Чрез лихолетие эпохи… Письма 1922–1936 годов - стр. 70
Он прожил замечательно яркую жизнь. Биографически, в рамках личности – это крайнее воплощенье того в поэзии, чему нельзя не поклоняться и чему остались верны Вы, а я нет. Последнее стихотворенье он написал кровью. Его стихи неизмеримо ниже его мужества, порывистости, исключительности в буйстве и страсти. Вероятно, я не умею их читать. Они мне, в особенности последние (т. е. не предсмертные, а те, что писались последние 2 года), говорят очень мало. Стихией музыки все это уже давно пережито. Я не помню, что́ именно я писал Вам летом о тягостности, связанной у меня с ним и его именем. Между прочим и он, вероятно, страдал, среди многого, и от этой нелепости. Из нас сделали соперников в том смысле, что ему зачем-то тыкали мною, хотя не было ни раза, чтобы я не отклонял этой несуразицы. Я доходил до самоуничиженья в стараньи разрушить это сопоставленье, дикое, ненужное и обидное для обеих сторон. Там кусок горящей жизни, бездонная почвенность, популярность, признанность всеми редакциями и издательствами и пр., здесь – мирное прозябанье, готовое расписаться в своей посредственности, постоянная спорность, узкий круг, другие, несравнимые загадки и задачи, конфузящая обстановка отказов и двусмысленностей. И только раз, когда я вдруг из его же уст услышал все то обидное, что я сам наговаривал на себя в устраненье фальшивых видимостей из жизни, т. е. когда, точнее, я услыхал свои же слова, ему сказанные когда-то, и лишившиеся, в его употребленьи, всей большой правды, их наполнявшей, я тут же на месте, за это и только за это, дал ему пощечину.

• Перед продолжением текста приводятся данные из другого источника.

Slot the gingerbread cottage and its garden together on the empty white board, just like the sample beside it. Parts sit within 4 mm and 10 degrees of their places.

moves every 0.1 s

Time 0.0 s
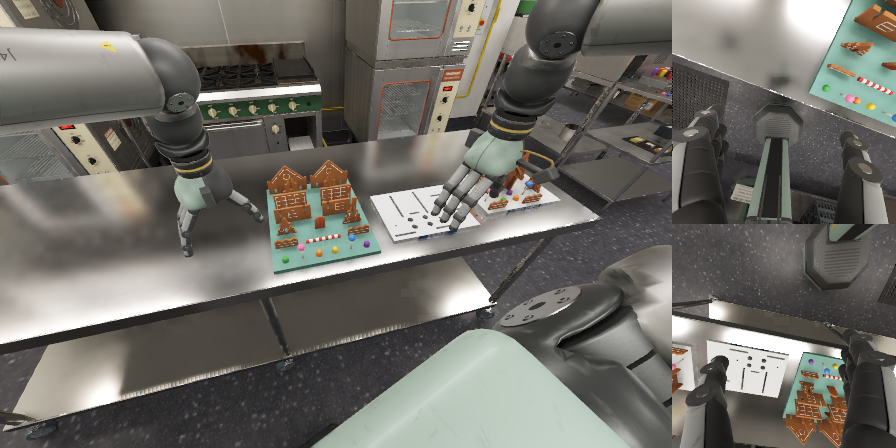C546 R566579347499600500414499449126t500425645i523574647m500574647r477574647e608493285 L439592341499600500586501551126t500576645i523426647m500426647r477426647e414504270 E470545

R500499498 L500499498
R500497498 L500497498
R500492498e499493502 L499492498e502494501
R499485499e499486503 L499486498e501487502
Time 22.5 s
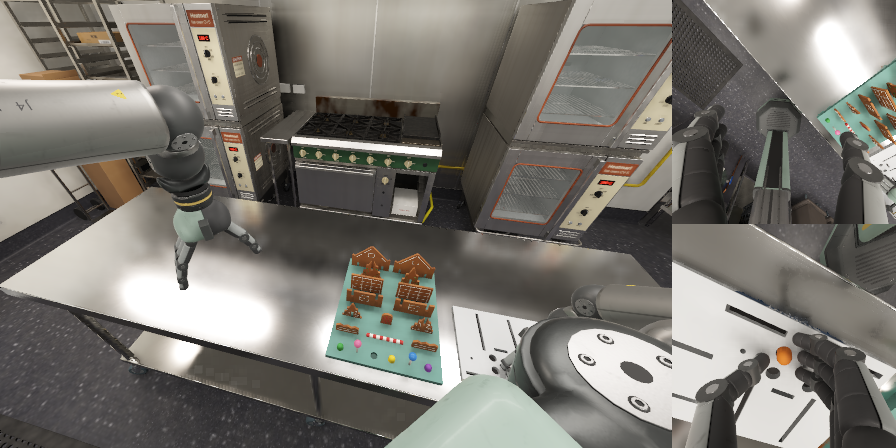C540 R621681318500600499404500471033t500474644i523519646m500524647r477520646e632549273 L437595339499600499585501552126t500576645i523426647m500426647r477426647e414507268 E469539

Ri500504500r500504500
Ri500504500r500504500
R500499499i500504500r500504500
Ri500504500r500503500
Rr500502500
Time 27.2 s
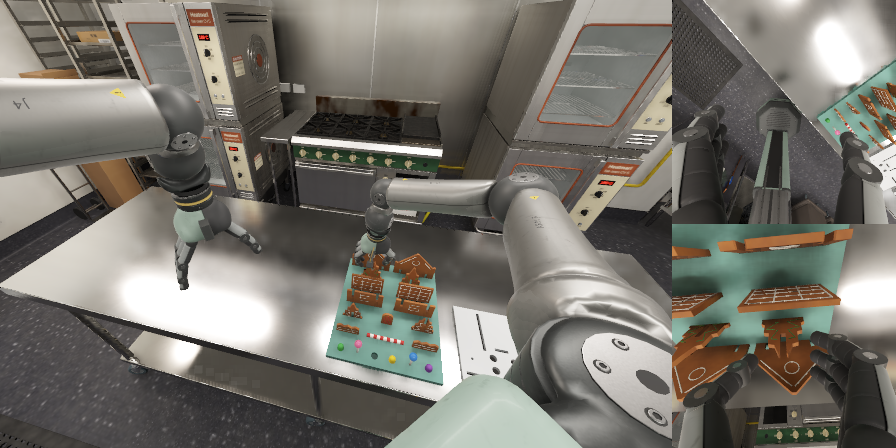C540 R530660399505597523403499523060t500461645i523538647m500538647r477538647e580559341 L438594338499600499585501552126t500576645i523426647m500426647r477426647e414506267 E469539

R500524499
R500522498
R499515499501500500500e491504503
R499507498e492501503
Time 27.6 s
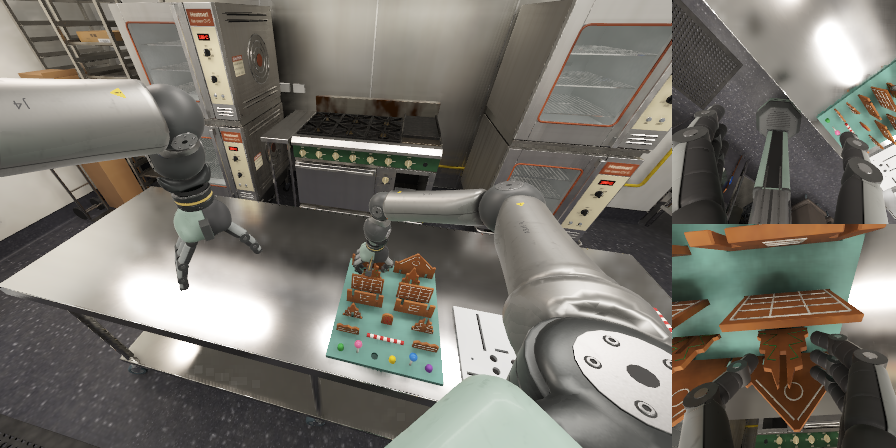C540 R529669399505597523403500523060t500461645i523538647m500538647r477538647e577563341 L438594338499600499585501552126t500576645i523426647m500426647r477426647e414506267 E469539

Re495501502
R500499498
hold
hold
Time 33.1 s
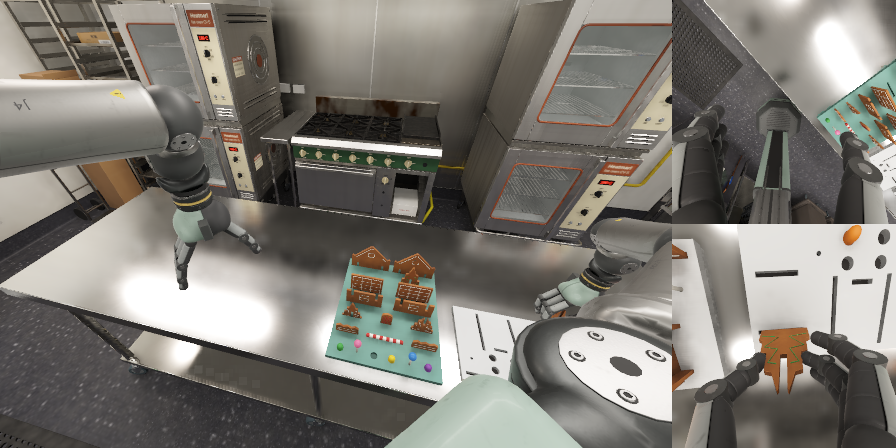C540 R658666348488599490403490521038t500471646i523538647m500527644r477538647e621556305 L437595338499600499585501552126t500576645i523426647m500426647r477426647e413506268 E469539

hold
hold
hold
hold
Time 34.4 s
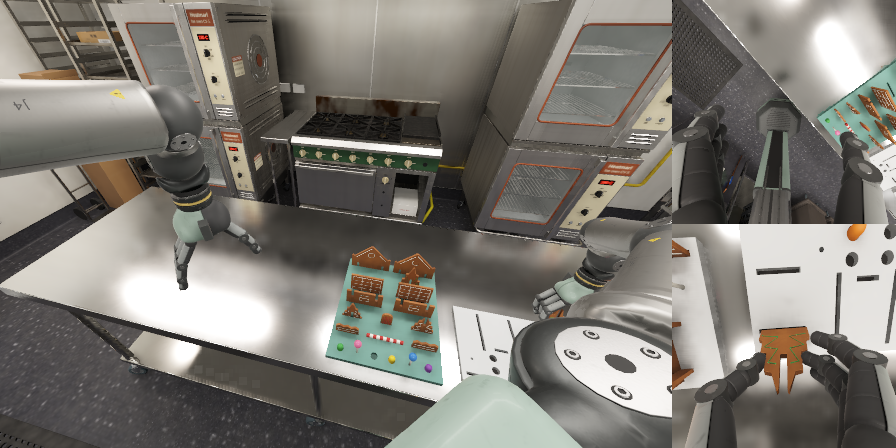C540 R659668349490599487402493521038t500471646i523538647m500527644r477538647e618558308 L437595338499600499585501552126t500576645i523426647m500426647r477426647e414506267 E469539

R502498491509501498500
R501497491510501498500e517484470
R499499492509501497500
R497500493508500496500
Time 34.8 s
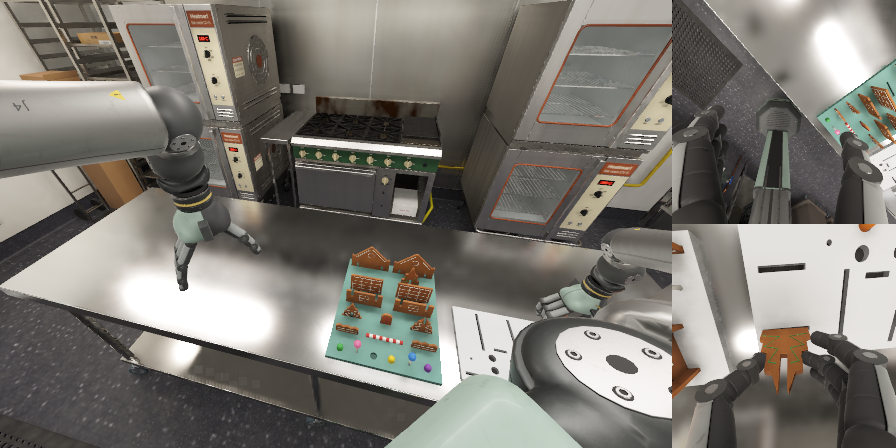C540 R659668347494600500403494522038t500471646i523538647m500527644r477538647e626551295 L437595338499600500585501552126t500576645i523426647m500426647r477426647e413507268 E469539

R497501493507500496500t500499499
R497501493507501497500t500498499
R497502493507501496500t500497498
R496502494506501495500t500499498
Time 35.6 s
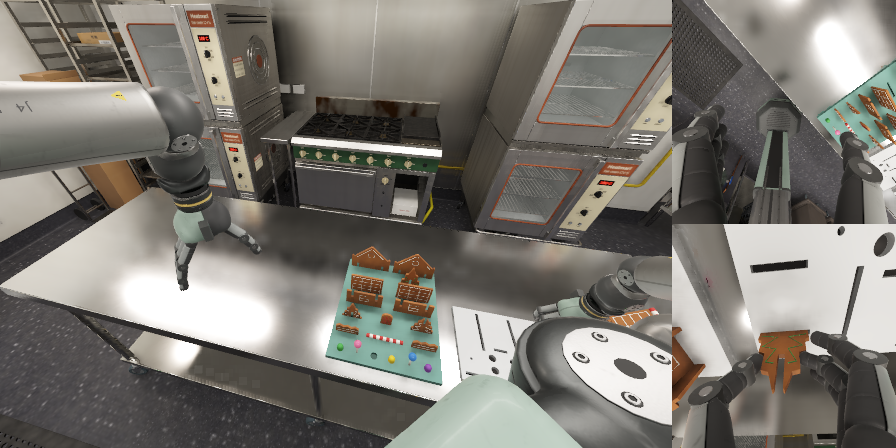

Это было дано за плоскость и пустоту, сказавшиеся в той области, где естественно было ждать от большого человека глубины и задушевности. Он между прочим думал кольнуть меня тем, что Маяковский больше меня, это меня-то, который в постоянную радость себе вменяет это собственное признанье. Сейчас горько и немыслимо об этом говорить. Но я пересматриваю и вижу, что иначе я ни чувствовать, ни поступать тогда не мог, и, вспоминая ту сцену, ненавижу и презираю ее виновника, как тогда.
Я не знаю, как у Вас там, но и происходило все это, и дни шли, и догорал и сгорел он, и Молодца Вашего я получил, и треплюсь и раскалываюсь, и письмо Вам пишу я в воздухе, в котором поэзии нет и который на нее не отзывается. Я к этому еще вернусь, если о себе в конце заговорю.
Ну тут извиняться, объяснять уже просто гадко. Можно без этого? Спасибо, спасибо, спасибо. Большая радость, большая честь, большая поддержка. Большое Горе: если Вы еще о посвященьи не пожалели, то пожалеете. Годы разведут нас в разные стороны, и я от Вас услышу свои же слова, серые, нехорошие, когда их тебе о себе самом возвращают, как открытье. Так будет, потому что – скользнуло предчувствие. Потому еще, что я знаю смысл своих усилий, и знаю, что с собой делаю и куда веду, и знаю Вас и Вашу верность своему лицу, вспыхнувшему разом, в молодости, на все времена, и увиденному в стихе и в жизни, и пущенному на дно души, как переживанье облика, постоянного, на все времена.